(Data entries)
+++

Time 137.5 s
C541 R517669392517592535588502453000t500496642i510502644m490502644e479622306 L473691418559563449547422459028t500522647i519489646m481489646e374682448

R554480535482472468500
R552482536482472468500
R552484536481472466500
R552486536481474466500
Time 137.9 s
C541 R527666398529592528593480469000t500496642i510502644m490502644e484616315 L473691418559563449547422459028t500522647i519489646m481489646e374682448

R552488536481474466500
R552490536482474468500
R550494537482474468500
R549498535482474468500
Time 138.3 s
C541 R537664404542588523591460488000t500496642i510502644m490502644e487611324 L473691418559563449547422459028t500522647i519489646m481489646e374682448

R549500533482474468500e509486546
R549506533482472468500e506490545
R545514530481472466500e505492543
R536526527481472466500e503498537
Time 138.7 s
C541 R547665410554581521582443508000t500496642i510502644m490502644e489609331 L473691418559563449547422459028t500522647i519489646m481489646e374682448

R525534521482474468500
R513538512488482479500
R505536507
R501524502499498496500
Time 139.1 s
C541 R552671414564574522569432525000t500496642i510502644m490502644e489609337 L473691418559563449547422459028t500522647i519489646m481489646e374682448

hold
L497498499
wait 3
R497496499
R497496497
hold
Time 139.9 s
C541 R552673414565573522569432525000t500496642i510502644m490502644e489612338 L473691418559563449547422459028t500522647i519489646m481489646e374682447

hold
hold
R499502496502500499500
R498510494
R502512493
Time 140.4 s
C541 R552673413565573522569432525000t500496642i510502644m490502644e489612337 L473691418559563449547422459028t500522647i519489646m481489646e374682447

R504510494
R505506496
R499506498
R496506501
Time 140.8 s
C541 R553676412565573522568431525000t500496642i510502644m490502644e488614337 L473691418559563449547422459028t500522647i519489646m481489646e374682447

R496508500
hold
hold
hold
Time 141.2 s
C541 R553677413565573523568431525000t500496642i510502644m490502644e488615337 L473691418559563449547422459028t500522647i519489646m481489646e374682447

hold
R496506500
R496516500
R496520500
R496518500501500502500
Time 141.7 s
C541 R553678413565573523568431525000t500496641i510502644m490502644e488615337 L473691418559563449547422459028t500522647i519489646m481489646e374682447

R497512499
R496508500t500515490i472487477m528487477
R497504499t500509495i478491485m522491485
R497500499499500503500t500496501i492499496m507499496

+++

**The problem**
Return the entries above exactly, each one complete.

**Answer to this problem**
Time 137.5 s
C541 R517669392517592535588502453000t500496642i510502644m490502644e479622306 L473691418559563449547422459028t500522647i519489646m481489646e374682448

R554480535482472468500
R552482536482472468500
R552484536481472466500
R552486536481474466500
Time 137.9 s
C541 R527666398529592528593480469000t500496642i510502644m490502644e484616315 L473691418559563449547422459028t500522647i519489646m481489646e374682448

R552488536481474466500
R552490536482474468500
R550494537482474468500
R549498535482474468500
Time 138.3 s
C541 R537664404542588523591460488000t500496642i510502644m490502644e487611324 L473691418559563449547422459028t500522647i519489646m481489646e374682448

R549500533482474468500e509486546
R549506533482472468500e506490545
R545514530481472466500e505492543
R536526527481472466500e503498537
Time 138.7 s
C541 R547665410554581521582443508000t500496642i510502644m490502644e489609331 L473691418559563449547422459028t500522647i519489646m481489646e374682448

R525534521482474468500
R513538512488482479500
R505536507
R501524502499498496500
Time 139.1 s
C541 R552671414564574522569432525000t500496642i510502644m490502644e489609337 L473691418559563449547422459028t500522647i519489646m481489646e374682448

hold
L497498499
wait 3
R497496499
R497496497
hold
Time 139.9 s
C541 R552673414565573522569432525000t500496642i510502644m490502644e489612338 L473691418559563449547422459028t500522647i519489646m481489646e374682447

hold
hold
R499502496502500499500
R498510494
R502512493
Time 140.4 s
C541 R552673413565573522569432525000t500496642i510502644m490502644e489612337 L473691418559563449547422459028t500522647i519489646m481489646e374682447

R504510494
R505506496
R499506498
R496506501
Time 140.8 s
C541 R553676412565573522568431525000t500496642i510502644m490502644e488614337 L473691418559563449547422459028t500522647i519489646m481489646e374682447

R496508500
hold
hold
hold
Time 141.2 s
C541 R553677413565573523568431525000t500496642i510502644m490502644e488615337 L473691418559563449547422459028t500522647i519489646m481489646e374682447

hold
R496506500
R496516500
R496520500
R496518500501500502500
Time 141.7 s
C541 R553678413565573523568431525000t500496641i510502644m490502644e488615337 L473691418559563449547422459028t500522647i519489646m481489646e374682447

R497512499
R496508500t500515490i472487477m528487477
R497504499t500509495i478491485m522491485
R497500499499500503500t500496501i492499496m507499496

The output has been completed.